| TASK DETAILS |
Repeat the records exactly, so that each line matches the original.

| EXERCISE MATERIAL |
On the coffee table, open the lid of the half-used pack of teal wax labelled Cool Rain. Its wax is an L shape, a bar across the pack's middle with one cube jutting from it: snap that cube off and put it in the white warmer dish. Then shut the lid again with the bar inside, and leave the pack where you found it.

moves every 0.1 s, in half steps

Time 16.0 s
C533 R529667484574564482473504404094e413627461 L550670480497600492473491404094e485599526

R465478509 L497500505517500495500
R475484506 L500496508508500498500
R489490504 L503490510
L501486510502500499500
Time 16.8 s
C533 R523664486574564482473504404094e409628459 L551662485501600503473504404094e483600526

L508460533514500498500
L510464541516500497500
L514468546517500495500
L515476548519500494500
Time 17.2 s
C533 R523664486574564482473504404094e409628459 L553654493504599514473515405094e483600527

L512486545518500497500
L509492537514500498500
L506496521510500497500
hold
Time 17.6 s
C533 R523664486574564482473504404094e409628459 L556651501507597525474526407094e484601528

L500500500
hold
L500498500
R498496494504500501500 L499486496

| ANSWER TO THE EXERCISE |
On the coffee table, open the lid of the half-used pack of teal wax labelled Cool Rain. Its wax is an L shape, a bar across the pack's middle with one cube jutting from it: snap that cube off and put it in the white warmer dish. Then shut the lid again with the bar inside, and leave the pack where you found it.

moves every 0.1 s, in half steps

Time 16.0 s
C533 R529667484574564482473504404094e413627461 L550670480497600492473491404094e485599526

R465478509 L497500505517500495500
R475484506 L500496508508500498500
R489490504 L503490510
L501486510502500499500
Time 16.8 s
C533 R523664486574564482473504404094e409628459 L551662485501600503473504404094e483600526

L508460533514500498500
L510464541516500497500
L514468546517500495500
L515476548519500494500
Time 17.2 s
C533 R523664486574564482473504404094e409628459 L553654493504599514473515405094e483600527

L512486545518500497500
L509492537514500498500
L506496521510500497500
hold
Time 17.6 s
C533 R523664486574564482473504404094e409628459 L556651501507597525474526407094e484601528

L500500500
hold
L500498500
R498496494504500501500 L499486496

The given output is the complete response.